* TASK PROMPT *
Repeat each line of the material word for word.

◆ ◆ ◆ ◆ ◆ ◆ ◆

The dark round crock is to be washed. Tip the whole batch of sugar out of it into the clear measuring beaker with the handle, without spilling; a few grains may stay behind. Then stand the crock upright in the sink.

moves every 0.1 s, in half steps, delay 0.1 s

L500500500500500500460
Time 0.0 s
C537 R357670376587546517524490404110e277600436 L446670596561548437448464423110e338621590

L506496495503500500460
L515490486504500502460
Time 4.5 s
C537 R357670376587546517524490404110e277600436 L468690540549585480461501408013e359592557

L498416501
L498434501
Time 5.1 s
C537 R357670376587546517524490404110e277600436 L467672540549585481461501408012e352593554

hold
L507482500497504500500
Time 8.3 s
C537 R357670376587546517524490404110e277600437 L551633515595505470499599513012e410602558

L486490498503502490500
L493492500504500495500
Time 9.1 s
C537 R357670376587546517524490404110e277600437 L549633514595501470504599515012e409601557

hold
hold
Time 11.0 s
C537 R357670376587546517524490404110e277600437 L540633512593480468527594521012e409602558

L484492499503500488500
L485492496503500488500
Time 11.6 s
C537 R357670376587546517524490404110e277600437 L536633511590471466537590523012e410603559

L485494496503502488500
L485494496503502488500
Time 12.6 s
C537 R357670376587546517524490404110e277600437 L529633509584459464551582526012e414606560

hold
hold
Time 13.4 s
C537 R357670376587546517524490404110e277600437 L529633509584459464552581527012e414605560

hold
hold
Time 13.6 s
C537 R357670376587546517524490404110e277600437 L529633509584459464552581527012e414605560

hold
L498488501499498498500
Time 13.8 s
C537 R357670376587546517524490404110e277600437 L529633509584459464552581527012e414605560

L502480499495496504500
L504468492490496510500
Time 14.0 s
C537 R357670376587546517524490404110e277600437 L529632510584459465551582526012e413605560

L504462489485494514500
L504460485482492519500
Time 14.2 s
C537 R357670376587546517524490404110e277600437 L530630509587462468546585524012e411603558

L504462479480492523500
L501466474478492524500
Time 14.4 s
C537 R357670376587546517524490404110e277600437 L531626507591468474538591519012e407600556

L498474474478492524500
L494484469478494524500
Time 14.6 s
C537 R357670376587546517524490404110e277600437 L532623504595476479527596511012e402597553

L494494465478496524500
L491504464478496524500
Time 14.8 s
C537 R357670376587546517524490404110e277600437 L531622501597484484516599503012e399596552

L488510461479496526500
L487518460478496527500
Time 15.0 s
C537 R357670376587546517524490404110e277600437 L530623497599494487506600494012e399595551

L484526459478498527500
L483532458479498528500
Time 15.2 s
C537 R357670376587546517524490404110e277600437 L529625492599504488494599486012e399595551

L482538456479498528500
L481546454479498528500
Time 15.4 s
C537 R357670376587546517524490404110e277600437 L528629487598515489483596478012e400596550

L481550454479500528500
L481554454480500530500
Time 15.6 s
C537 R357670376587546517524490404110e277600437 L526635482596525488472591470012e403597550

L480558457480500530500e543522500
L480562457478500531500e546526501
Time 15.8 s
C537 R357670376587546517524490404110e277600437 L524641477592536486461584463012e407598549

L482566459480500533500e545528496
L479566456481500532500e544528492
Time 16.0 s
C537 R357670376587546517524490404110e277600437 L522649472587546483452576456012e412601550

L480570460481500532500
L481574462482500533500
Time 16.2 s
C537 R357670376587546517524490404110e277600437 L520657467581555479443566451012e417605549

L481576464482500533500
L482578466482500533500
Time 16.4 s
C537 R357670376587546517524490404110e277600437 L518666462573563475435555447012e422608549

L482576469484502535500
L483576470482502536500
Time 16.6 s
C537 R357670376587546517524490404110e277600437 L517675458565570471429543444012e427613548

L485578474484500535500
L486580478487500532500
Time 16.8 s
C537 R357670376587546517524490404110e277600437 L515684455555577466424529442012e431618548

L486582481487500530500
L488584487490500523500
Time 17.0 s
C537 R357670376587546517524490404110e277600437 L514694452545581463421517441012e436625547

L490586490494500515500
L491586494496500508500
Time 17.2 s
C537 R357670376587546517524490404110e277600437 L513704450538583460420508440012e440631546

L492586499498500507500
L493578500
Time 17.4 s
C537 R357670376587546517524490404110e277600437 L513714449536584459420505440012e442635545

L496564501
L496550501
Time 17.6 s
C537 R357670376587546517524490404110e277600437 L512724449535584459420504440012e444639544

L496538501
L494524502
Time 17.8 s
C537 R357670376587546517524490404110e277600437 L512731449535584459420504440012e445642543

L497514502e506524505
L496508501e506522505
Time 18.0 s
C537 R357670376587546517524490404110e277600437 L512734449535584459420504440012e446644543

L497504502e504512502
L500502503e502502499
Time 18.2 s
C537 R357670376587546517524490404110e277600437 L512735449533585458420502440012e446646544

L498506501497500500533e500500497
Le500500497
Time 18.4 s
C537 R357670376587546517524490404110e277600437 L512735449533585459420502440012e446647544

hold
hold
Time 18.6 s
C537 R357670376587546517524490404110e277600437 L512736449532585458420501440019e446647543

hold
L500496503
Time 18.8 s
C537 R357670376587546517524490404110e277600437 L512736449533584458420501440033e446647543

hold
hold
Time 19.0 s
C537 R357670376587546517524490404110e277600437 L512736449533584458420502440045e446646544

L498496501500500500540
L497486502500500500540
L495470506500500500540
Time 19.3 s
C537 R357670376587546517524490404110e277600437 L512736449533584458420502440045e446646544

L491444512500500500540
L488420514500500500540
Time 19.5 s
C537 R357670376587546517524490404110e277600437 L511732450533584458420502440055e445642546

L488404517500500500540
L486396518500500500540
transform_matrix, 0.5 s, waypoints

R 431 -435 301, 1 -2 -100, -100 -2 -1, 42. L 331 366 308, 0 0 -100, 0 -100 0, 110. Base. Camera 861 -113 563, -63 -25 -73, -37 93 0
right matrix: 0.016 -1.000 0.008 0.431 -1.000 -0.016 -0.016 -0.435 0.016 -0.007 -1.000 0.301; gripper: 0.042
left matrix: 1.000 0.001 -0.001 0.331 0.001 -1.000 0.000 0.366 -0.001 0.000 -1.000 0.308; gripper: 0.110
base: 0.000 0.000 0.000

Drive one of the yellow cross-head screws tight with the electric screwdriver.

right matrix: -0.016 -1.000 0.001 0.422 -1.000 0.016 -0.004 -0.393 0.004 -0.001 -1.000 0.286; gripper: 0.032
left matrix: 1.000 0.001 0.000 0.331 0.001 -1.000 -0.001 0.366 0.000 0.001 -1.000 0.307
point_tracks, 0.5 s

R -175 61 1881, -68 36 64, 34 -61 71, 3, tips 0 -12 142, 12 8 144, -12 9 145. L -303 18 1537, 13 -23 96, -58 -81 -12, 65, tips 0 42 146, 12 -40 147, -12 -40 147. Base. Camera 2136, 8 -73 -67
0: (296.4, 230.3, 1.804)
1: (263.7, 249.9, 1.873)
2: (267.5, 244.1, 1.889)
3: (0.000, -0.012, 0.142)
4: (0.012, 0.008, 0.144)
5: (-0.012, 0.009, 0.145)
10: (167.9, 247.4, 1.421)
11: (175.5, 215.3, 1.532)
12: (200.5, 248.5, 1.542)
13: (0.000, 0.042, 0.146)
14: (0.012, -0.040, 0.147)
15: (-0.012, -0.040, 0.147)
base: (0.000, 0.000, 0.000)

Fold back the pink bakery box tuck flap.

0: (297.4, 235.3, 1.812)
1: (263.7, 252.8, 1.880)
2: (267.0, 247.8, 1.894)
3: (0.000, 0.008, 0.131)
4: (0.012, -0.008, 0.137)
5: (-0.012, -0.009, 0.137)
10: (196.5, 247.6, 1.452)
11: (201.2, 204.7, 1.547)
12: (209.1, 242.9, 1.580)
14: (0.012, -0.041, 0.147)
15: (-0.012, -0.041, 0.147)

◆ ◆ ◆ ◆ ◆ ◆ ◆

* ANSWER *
The dark round crock is to be washed. Tip the whole batch of sugar out of it into the clear measuring beaker with the handle, without spilling; a few grains may stay behind. Then stand the crock upright in the sink.

moves every 0.1 s, in half steps, delay 0.1 s

L500500500500500500460
Time 0.0 s
C537 R357670376587546517524490404110e277600436 L446670596561548437448464423110e338621590

L506496495503500500460
L515490486504500502460
Time 4.5 s
C537 R357670376587546517524490404110e277600436 L468690540549585480461501408013e359592557

L498416501
L498434501
Time 5.1 s
C537 R357670376587546517524490404110e277600436 L467672540549585481461501408012e352593554

hold
L507482500497504500500
Time 8.3 s
C537 R357670376587546517524490404110e277600437 L551633515595505470499599513012e410602558

L486490498503502490500
L493492500504500495500
Time 9.1 s
C537 R357670376587546517524490404110e277600437 L549633514595501470504599515012e409601557

hold
hold
Time 11.0 s
C537 R357670376587546517524490404110e277600437 L540633512593480468527594521012e409602558

L484492499503500488500
L485492496503500488500
Time 11.6 s
C537 R357670376587546517524490404110e277600437 L536633511590471466537590523012e410603559

L485494496503502488500
L485494496503502488500
Time 12.6 s
C537 R357670376587546517524490404110e277600437 L529633509584459464551582526012e414606560

hold
hold
Time 13.4 s
C537 R357670376587546517524490404110e277600437 L529633509584459464552581527012e414605560

hold
hold
Time 13.6 s
C537 R357670376587546517524490404110e277600437 L529633509584459464552581527012e414605560

hold
L498488501499498498500
Time 13.8 s
C537 R357670376587546517524490404110e277600437 L529633509584459464552581527012e414605560

L502480499495496504500
L504468492490496510500
Time 14.0 s
C537 R357670376587546517524490404110e277600437 L529632510584459465551582526012e413605560

L504462489485494514500
L504460485482492519500
Time 14.2 s
C537 R357670376587546517524490404110e277600437 L530630509587462468546585524012e411603558

L504462479480492523500
L501466474478492524500
Time 14.4 s
C537 R357670376587546517524490404110e277600437 L531626507591468474538591519012e407600556

L498474474478492524500
L494484469478494524500
Time 14.6 s
C537 R357670376587546517524490404110e277600437 L532623504595476479527596511012e402597553

L494494465478496524500
L491504464478496524500
Time 14.8 s
C537 R357670376587546517524490404110e277600437 L531622501597484484516599503012e399596552

L488510461479496526500
L487518460478496527500
Time 15.0 s
C537 R357670376587546517524490404110e277600437 L530623497599494487506600494012e399595551

L484526459478498527500
L483532458479498528500
Time 15.2 s
C537 R357670376587546517524490404110e277600437 L529625492599504488494599486012e399595551

L482538456479498528500
L481546454479498528500
Time 15.4 s
C537 R357670376587546517524490404110e277600437 L528629487598515489483596478012e400596550

L481550454479500528500
L481554454480500530500
Time 15.6 s
C537 R357670376587546517524490404110e277600437 L526635482596525488472591470012e403597550

L480558457480500530500e543522500
L480562457478500531500e546526501
Time 15.8 s
C537 R357670376587546517524490404110e277600437 L524641477592536486461584463012e407598549

L482566459480500533500e545528496
L479566456481500532500e544528492
Time 16.0 s
C537 R357670376587546517524490404110e277600437 L522649472587546483452576456012e412601550

L480570460481500532500
L481574462482500533500
Time 16.2 s
C537 R357670376587546517524490404110e277600437 L520657467581555479443566451012e417605549

L481576464482500533500
L482578466482500533500
Time 16.4 s
C537 R357670376587546517524490404110e277600437 L518666462573563475435555447012e422608549

L482576469484502535500
L483576470482502536500
Time 16.6 s
C537 R357670376587546517524490404110e277600437 L517675458565570471429543444012e427613548

L485578474484500535500
L486580478487500532500
Time 16.8 s
C537 R357670376587546517524490404110e277600437 L515684455555577466424529442012e431618548

L486582481487500530500
L488584487490500523500
Time 17.0 s
C537 R357670376587546517524490404110e277600437 L514694452545581463421517441012e436625547

L490586490494500515500
L491586494496500508500
Time 17.2 s
C537 R357670376587546517524490404110e277600437 L513704450538583460420508440012e440631546

L492586499498500507500
L493578500
Time 17.4 s
C537 R357670376587546517524490404110e277600437 L513714449536584459420505440012e442635545

L496564501
L496550501
Time 17.6 s
C537 R357670376587546517524490404110e277600437 L512724449535584459420504440012e444639544

L496538501
L494524502
Time 17.8 s
C537 R357670376587546517524490404110e277600437 L512731449535584459420504440012e445642543

L497514502e506524505
L496508501e506522505
Time 18.0 s
C537 R357670376587546517524490404110e277600437 L512734449535584459420504440012e446644543

L497504502e504512502
L500502503e502502499
Time 18.2 s
C537 R357670376587546517524490404110e277600437 L512735449533585458420502440012e446646544

L498506501497500500533e500500497
Le500500497
Time 18.4 s
C537 R357670376587546517524490404110e277600437 L512735449533585459420502440012e446647544

hold
hold
Time 18.6 s
C537 R357670376587546517524490404110e277600437 L512736449532585458420501440019e446647543

hold
L500496503
Time 18.8 s
C537 R357670376587546517524490404110e277600437 L512736449533584458420501440033e446647543

hold
hold
Time 19.0 s
C537 R357670376587546517524490404110e277600437 L512736449533584458420502440045e446646544

L498496501500500500540
L497486502500500500540
L495470506500500500540
Time 19.3 s
C537 R357670376587546517524490404110e277600437 L512736449533584458420502440045e446646544

L491444512500500500540
L488420514500500500540
Time 19.5 s
C537 R357670376587546517524490404110e277600437 L511732450533584458420502440055e445642546

L488404517500500500540
L486396518500500500540
transform_matrix, 0.5 s, waypoints

R 431 -435 301, 1 -2 -100, -100 -2 -1, 42. L 331 366 308, 0 0 -100, 0 -100 0, 110. Base. Camera 861 -113 563, -63 -25 -73, -37 93 0
right matrix: 0.016 -1.000 0.008 0.431 -1.000 -0.016 -0.016 -0.435 0.016 -0.007 -1.000 0.301; gripper: 0.042
left matrix: 1.000 0.001 -0.001 0.331 0.001 -1.000 0.000 0.366 -0.001 0.000 -1.000 0.308; gripper: 0.110
base: 0.000 0.000 0.000

Drive one of the yellow cross-head screws tight with the electric screwdriver.

right matrix: -0.016 -1.000 0.001 0.422 -1.000 0.016 -0.004 -0.393 0.004 -0.001 -1.000 0.286; gripper: 0.032
left matrix: 1.000 0.001 0.000 0.331 0.001 -1.000 -0.001 0.366 0.000 0.001 -1.000 0.307
point_tracks, 0.5 s

R -175 61 1881, -68 36 64, 34 -61 71, 3, tips 0 -12 142, 12 8 144, -12 9 145. L -303 18 1537, 13 -23 96, -58 -81 -12, 65, tips 0 42 146, 12 -40 147, -12 -40 147. Base. Camera 2136, 8 -73 -67
0: (296.4, 230.3, 1.804)
1: (263.7, 249.9, 1.873)
2: (267.5, 244.1, 1.889)
3: (0.000, -0.012, 0.142)
4: (0.012, 0.008, 0.144)
5: (-0.012, 0.009, 0.145)
10: (167.9, 247.4, 1.421)
11: (175.5, 215.3, 1.532)
12: (200.5, 248.5, 1.542)
13: (0.000, 0.042, 0.146)
14: (0.012, -0.040, 0.147)
15: (-0.012, -0.040, 0.147)
base: (0.000, 0.000, 0.000)

Fold back the pink bakery box tuck flap.

0: (297.4, 235.3, 1.812)
1: (263.7, 252.8, 1.880)
2: (267.0, 247.8, 1.894)
3: (0.000, 0.008, 0.131)
4: (0.012, -0.008, 0.137)
5: (-0.012, -0.009, 0.137)
10: (196.5, 247.6, 1.452)
11: (201.2, 204.7, 1.547)
12: (209.1, 242.9, 1.580)
14: (0.012, -0.041, 0.147)
15: (-0.012, -0.041, 0.147)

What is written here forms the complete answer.